Configuring Network Load Balancing

You define how the cluster load-balances client requests (and its other behaviors) by using the following Network Load Balancing parameters:

  • Cluster parameters (primary IP address, subnet mask, full Internet name, multicast support, remote control password, and confirm password), which specify the behavior of the cluster.

  • Host parameters (host priority, initial value, dedicated IP address, and subnet mask parameters), which define how each host functions within the cluster and in load-balancing.
    Host parameters are unrelated to the scenario for which you configure the Network Load Balancing cluster.

  • Port rules (port range, protocols, filtering mode, affinity, load percentage, equal load distribution, and handling priority parameters), which define how the hosts distribute the incoming requests on a port or range of ports.
    Port rules define distribution of client requests for each scenario and must match on every cluster host. If a server attempts to join the cluster with a port rule that is inconsistent with the rest of the cluster or is incorrectly specified, the server is not accepted into the cluster, and the current load distribution is unchanged. The cluster does not complete convergence while there is a host with a port-rule mismatch.
    For information about ports and a useful list of port assignments, see the appendix "TCP and UDP Port Assignments" in the Microsoft ® Windows ®  2000 Server Resource Kit TCP/IP Core Networking Guide .
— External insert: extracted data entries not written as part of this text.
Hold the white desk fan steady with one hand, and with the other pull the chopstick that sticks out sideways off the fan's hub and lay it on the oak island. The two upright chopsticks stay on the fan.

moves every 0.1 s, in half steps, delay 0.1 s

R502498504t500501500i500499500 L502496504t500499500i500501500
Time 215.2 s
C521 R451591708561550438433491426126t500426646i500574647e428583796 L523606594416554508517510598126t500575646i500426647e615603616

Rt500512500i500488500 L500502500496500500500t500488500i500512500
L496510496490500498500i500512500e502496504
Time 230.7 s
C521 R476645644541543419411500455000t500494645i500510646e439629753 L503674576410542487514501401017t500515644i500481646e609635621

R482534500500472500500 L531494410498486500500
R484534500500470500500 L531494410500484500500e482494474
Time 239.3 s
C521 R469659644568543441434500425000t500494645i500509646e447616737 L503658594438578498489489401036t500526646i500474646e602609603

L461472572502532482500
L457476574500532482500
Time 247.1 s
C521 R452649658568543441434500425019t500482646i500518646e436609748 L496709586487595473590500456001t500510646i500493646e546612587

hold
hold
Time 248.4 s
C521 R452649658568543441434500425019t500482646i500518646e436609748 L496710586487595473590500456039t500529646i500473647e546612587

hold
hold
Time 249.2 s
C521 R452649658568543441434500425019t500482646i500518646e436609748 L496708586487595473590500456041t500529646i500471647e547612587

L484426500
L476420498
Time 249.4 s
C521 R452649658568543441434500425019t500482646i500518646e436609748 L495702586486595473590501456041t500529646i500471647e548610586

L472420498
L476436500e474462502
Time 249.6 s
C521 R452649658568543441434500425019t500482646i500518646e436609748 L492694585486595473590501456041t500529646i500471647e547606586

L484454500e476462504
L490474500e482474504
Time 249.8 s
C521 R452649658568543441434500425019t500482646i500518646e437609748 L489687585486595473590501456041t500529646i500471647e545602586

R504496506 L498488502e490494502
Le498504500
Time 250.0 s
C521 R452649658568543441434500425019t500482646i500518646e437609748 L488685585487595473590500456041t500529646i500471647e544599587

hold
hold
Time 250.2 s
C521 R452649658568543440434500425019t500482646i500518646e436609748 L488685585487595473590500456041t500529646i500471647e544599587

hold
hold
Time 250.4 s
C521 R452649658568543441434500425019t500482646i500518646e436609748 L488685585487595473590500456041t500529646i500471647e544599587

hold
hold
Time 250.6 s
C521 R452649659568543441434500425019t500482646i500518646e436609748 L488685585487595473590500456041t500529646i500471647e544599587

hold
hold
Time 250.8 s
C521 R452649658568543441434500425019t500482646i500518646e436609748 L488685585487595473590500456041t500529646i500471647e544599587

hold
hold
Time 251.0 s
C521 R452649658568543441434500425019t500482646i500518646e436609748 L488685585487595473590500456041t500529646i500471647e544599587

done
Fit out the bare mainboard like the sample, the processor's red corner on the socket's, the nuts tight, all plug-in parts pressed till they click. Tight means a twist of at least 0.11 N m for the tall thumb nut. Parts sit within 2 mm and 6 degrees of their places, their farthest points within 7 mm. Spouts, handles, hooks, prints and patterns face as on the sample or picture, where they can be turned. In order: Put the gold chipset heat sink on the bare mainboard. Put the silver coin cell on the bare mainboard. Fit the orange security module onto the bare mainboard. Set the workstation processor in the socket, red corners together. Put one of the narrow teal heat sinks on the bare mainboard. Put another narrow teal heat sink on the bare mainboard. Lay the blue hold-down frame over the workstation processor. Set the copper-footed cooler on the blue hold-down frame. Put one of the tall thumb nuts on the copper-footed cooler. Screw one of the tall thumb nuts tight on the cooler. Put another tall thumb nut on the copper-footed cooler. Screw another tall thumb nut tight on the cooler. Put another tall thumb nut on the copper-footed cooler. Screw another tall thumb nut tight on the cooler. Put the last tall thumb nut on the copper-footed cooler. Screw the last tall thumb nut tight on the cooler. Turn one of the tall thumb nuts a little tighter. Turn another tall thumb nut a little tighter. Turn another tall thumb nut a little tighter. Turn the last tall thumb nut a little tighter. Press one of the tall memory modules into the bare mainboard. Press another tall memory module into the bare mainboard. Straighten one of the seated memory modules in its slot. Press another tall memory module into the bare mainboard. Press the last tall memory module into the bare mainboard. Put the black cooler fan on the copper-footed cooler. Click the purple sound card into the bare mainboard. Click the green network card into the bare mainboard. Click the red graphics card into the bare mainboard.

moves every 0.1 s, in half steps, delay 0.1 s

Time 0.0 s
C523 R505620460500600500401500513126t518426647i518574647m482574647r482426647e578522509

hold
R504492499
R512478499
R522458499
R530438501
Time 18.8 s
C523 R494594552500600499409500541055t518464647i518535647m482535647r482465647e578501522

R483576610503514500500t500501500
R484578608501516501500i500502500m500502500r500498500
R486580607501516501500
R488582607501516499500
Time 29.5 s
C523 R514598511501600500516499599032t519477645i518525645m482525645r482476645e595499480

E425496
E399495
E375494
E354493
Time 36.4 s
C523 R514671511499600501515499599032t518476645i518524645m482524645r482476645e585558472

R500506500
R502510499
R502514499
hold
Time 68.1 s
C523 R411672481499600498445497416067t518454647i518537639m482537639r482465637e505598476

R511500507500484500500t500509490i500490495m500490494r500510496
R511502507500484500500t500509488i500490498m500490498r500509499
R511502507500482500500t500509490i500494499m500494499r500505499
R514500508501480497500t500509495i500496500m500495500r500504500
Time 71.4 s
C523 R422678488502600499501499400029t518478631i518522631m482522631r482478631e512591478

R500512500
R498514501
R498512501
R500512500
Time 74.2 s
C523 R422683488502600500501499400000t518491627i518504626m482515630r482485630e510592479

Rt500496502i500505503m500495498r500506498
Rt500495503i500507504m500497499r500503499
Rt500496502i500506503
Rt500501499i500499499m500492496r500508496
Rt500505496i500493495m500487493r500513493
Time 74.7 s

For information about the basic concepts of Network Load Balancing parameters and about configuring cluster parameters, host parameters, and port rules, see Windows 2000 Network Load Balancing Help.

For information about scenario-driven guidelines to setting values, see "Implementing Network Load Balancing" earlier in this chapter.

Client requests that you do not want to load-balance are a special case. For information about how to prevent load-balancing of a class of client requests, see "Default Handling of Client Requests" later in this chapter.